Ripken allegedly then beat the crap out of Kevin Costner so badly that he couldn’t make public appearances for several weeks. Ripken, however, was so overcome with the grief of catching his wife in the act with one of his best friends that he called the Orioles organization to let them know what happened and tell them that he couldn’t come to the game that night, thus finally ending his streak (he had, by this time, already surpassed Lou Gehrig’s consecutive games stretch).

However, because that streak was such a huge selling point for Orioles games, the Orioles owner reportedly told Ripken not to worry about it. The game was cancelled that night due to an “electrical failure” that resulted in the lights not working. However, the rumor also asserts that the electrical crew at Camden Yards said that there was absolutely no problem with the lights whatsoever.

In either respect, the game was cancelled, and Ripken returned the next day to continue the streak.

That’s how the rumor goes. But is any of it true?

Yes. One part. There was an electrical failure at Camden Yards in August 1997 that resulted in a game being cancelled. But everything else about that story is completely concocted. In fact, Ripken was there for the game, as he told Scott Simon in an NPR interview in 2008:

It’s easy to check the facts of that one. I remember it very well. The bank of lights went off and Randy Johnson was pitching for the Seattle Mariners. And we were deciding what to do about that. Was there enough visible light out there to actually see a guy throwing over 100 miles per hour? The bank was just over our dugout. And I physically went out and tested it for the umpire. I was in discussion with the umpires. I was definitely there, I was ready to play. And the funny part about it was we all decided it was better that we play that night, because the next day would have been a Sunday day game, and Randy Johnson would have been throwing out of the stands, and in day games he’s much harder to see. So we all decided that we were going to go. Evidently [Mariners manager] Lou Piniella told Seattle a little different story that the game wasn’t going to go, and they started leaving the ballpark, so we didn’t have that option after all. We scheduled it for the next day, and we played. But I definitely was there. And I’m sure I was on camera a number of times being out on the field.

Moreover, in 2001, Fox’s radio hosts, Kevin Kiley and Chuck Booms, discussed the rumor on their Los Angeles radio show, according to the LA Times. The next day, Costner called into the show and said, “I thought at first you guys were saying this was true, and if you were, I was going to take your heads off.”

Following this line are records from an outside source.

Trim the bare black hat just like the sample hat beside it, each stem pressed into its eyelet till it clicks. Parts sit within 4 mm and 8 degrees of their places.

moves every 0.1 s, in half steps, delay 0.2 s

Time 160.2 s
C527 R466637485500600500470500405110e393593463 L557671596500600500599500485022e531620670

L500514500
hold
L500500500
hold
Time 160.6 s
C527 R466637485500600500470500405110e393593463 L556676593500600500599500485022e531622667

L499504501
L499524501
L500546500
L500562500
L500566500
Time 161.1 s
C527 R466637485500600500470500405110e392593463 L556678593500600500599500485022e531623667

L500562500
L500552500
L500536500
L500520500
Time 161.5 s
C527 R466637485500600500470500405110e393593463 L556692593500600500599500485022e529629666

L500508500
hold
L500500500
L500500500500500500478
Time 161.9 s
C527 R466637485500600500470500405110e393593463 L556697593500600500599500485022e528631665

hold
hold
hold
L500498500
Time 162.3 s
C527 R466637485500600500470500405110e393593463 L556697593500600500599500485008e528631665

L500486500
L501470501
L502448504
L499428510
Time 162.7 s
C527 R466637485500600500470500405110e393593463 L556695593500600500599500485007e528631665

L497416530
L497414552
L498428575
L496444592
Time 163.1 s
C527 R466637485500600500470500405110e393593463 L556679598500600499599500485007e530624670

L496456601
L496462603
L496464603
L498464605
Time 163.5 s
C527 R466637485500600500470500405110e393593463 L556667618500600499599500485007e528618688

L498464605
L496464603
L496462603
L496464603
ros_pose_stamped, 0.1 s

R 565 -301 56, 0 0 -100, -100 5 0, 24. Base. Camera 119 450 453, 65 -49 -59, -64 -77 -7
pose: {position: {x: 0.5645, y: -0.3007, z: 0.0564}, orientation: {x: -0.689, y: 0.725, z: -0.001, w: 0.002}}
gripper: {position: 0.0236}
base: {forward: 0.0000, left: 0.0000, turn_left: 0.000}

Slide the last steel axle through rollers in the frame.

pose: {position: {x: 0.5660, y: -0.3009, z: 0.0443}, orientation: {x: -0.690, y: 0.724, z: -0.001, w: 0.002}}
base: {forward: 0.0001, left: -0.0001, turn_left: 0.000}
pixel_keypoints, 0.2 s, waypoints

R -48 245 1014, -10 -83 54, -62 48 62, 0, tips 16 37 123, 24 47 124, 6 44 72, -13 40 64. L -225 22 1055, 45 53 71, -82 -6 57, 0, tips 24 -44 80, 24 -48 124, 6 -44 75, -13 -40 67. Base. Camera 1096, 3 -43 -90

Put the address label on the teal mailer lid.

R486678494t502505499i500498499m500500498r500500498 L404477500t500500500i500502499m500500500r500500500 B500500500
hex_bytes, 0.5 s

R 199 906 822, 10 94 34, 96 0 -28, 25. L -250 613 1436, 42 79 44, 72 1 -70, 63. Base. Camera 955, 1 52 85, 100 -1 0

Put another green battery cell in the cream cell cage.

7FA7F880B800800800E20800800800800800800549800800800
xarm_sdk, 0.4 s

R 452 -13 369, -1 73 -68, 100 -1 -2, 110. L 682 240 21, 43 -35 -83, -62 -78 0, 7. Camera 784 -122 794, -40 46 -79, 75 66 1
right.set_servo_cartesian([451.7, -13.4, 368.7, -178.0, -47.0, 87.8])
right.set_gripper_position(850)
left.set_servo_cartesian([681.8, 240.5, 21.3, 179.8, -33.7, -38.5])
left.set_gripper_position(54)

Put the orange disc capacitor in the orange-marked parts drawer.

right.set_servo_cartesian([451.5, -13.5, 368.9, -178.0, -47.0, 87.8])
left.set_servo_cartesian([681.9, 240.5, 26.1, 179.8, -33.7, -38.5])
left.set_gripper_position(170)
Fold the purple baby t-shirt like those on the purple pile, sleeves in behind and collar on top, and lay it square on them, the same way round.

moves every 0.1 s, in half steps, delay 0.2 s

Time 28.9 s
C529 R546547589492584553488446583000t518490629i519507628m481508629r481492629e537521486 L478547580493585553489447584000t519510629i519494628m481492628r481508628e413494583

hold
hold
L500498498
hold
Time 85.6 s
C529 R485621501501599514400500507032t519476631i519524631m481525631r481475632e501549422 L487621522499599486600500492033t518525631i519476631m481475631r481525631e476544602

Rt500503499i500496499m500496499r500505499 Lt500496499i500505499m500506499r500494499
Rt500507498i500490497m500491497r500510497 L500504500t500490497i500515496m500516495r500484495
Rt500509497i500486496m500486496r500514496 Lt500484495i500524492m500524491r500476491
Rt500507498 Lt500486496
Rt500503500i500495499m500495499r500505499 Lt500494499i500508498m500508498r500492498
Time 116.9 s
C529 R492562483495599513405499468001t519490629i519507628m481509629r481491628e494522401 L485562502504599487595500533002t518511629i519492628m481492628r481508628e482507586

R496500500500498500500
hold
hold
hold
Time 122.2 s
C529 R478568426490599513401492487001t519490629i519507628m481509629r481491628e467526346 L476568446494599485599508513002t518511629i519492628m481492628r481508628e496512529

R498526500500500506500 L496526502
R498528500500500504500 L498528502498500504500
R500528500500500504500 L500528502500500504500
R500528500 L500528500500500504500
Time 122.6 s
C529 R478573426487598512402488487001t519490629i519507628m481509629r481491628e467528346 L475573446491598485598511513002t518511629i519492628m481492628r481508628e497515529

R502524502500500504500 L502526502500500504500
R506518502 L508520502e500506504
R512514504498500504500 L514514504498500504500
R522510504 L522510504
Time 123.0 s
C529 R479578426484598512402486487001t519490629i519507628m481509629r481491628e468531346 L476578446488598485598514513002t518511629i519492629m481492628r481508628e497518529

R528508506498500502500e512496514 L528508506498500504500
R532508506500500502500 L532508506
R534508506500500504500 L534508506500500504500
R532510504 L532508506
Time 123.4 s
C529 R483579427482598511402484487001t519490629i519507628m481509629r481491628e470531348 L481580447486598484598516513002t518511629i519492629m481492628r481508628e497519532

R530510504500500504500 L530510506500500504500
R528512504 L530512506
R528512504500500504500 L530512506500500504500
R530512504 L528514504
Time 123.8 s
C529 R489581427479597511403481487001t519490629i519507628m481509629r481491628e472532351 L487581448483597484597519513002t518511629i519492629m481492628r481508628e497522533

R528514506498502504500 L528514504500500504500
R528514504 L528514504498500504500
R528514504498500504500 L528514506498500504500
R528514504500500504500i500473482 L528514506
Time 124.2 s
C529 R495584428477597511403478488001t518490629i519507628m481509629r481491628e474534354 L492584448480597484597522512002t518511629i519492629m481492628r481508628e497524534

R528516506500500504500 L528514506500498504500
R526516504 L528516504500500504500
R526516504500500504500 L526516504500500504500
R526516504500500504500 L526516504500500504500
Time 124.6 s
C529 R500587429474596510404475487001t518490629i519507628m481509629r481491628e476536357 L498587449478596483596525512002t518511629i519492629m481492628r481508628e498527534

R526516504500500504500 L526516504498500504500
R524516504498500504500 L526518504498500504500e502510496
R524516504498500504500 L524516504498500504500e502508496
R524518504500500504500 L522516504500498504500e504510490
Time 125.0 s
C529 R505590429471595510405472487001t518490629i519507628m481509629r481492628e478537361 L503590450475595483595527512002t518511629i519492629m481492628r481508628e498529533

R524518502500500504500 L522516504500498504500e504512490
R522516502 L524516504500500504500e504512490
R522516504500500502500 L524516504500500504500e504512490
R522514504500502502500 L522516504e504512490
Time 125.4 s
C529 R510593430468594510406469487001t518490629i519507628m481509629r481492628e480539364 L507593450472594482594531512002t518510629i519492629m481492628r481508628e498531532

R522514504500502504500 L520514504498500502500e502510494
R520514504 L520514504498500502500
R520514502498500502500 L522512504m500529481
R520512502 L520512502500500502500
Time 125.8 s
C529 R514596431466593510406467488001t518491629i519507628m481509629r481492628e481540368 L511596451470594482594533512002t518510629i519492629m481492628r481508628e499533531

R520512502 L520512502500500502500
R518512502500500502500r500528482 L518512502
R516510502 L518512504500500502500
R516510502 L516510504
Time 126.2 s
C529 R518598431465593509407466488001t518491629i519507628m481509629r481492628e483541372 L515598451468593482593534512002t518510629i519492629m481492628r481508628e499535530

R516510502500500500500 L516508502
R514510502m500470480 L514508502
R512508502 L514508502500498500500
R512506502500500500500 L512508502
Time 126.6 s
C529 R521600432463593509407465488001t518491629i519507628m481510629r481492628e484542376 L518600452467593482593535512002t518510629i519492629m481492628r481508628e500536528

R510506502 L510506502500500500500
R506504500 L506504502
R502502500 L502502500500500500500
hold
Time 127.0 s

“If there is something alleged, I’d love to see someone come forward,” Costner said. “No one will, because they don’t have the story to do it. There would be big money for a story like this, but it simply is not true.

“Look, I’m Crash Davis. If you want a rainout, I can get you a rainout. If you saw [Bull Durham] I just go break the sprinklers. . . . I don’t know if Kelly or Cal–the night in question–had to go to the emergency hospital for something. I don’t know–but what has been strung together is some kind of story.”

Ripken, by the way, will celebrate his 28th anniversary with his wife, Kelly, this year.